A general note on effects

As can be expected, the klystrack effects are mostly for slightly complimenting the chiptune sound. Thus, the sound quality might not be very good for foreground sounds and are best used minimally and only when necessary.

An example would be slightly opening a background sound or replacing duplicated "echo tracks" commonly used in modules with a reverb with the same delay length. An example of what not to do would be using the chorus effect with maxed out knobs to create psychedelic, un-chiptuney sounds.

Effect channels

Instruments can send their output to any effect channels and any channel can receive input from any number of instruments. This makes it possible to have different reverb settings for e.g. drums (little reverb) and lead (massive echo).

Reverb

The reverb effect is a 64-tap FIR. By default only 16 taps are actually processed, but you can change this number (TAPS setting). The delay and gain of each tap can be individually set. The reverb is meant to mimic the reverb effect found in SNES, it is not meant to sound as good as more sophisticated reverbs with dozens of taps and feedback.

The spread parameter controls the stereo separation of taps.

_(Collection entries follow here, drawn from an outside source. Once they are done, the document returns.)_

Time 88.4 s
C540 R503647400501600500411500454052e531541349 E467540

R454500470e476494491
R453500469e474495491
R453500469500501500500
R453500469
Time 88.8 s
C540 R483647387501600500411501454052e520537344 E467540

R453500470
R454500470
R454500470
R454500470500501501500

It is relative to the overall delay of the tap. Early taps will have less separation.

Use the buttons to quickly mute or enable individual taps or to snap the delay time to pattern step length (useful for simple, clear delay effects.) The room wizard can be used to set a random reverb.

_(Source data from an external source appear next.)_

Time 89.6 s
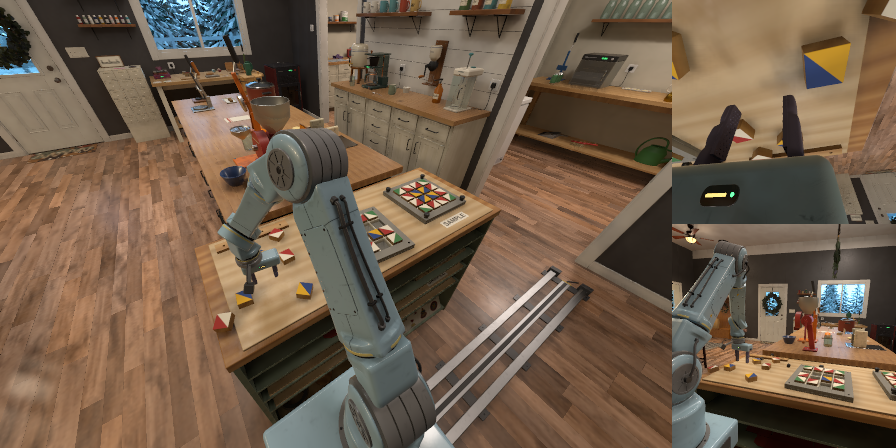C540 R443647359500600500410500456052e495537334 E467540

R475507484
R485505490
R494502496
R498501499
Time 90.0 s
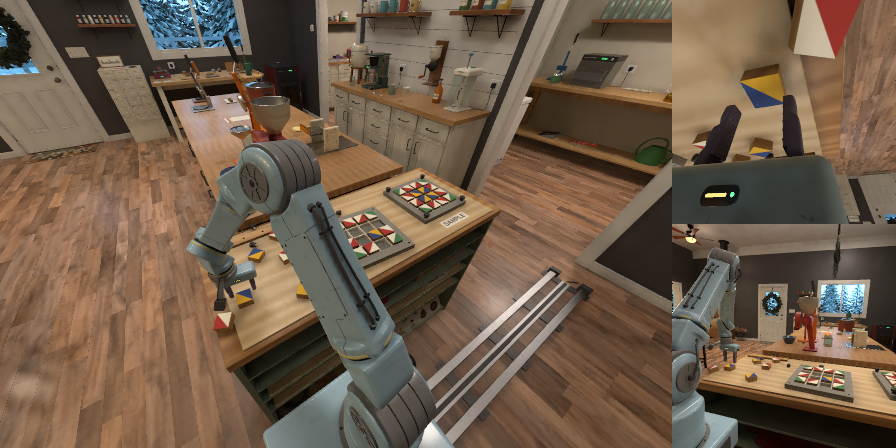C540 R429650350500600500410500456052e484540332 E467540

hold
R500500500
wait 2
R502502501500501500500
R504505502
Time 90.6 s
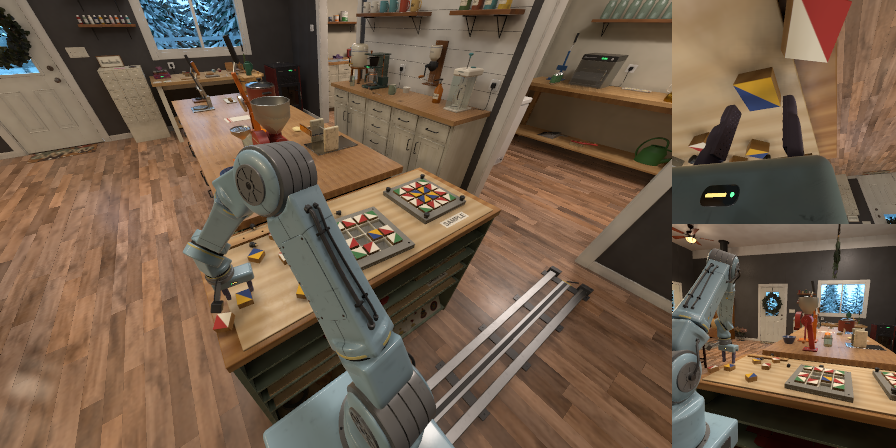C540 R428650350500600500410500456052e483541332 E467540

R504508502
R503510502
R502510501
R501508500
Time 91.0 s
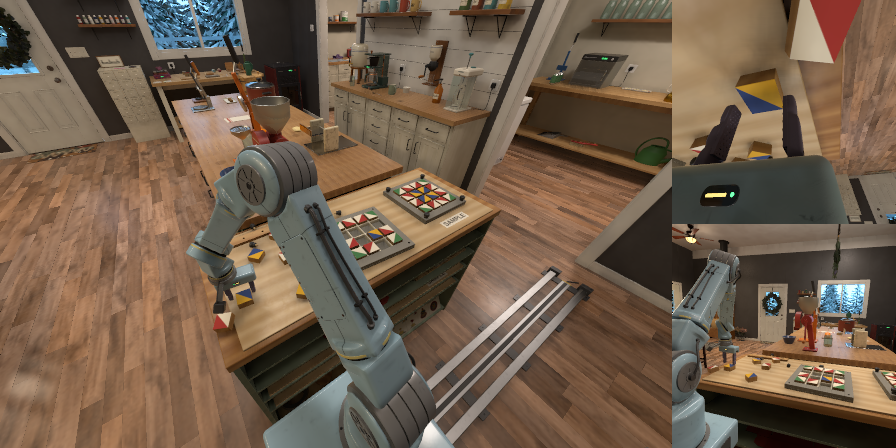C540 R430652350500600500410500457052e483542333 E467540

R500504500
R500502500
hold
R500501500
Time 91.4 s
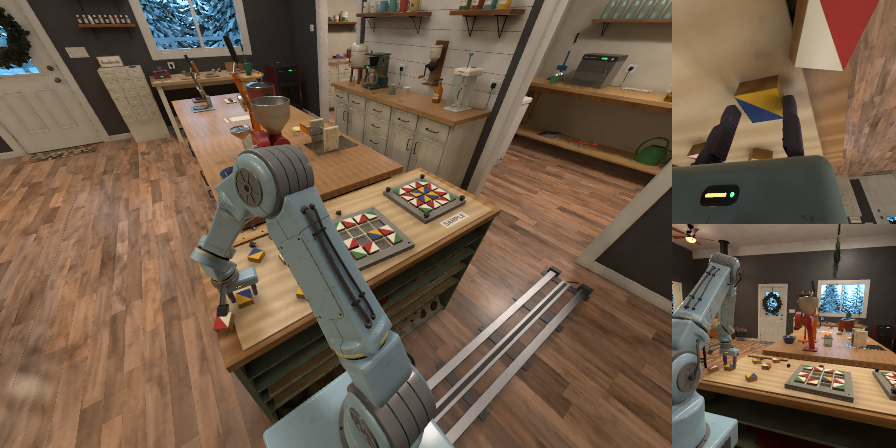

Tip: It is possible to create a flange effect by setting very short delays and relatively high gain.

Crush

The crush effect simply drops the bit depth of the output signal (BITS) and downsamples (DSMP) the sample rate. This produces ringing artifacts in the sound especially for low volumes and high pitches. Can be used to mimic e.g. NES triangle (although you can just generate 32-step wavetable with disabled interpolation), C64 crunchy samples, N163/Gameboy wavetables etc.

Stereo chorus

This effect can be used to spread a monophonic sound over the left and the right channel. It modulates the right channel so that the two channels are out of phase generating an illusion of surrounding sound.

Global effects

Global effects affect the master output, their effect will be audible on any instruments even if they itself don't use any effects.

Channel multiplexing

This feature simply enables one channel and mutes all other channels at the set period (in ticks). Use for extreme low tech music as it essentially reduces the channels to one. Multiplexing can be used for arpeggios.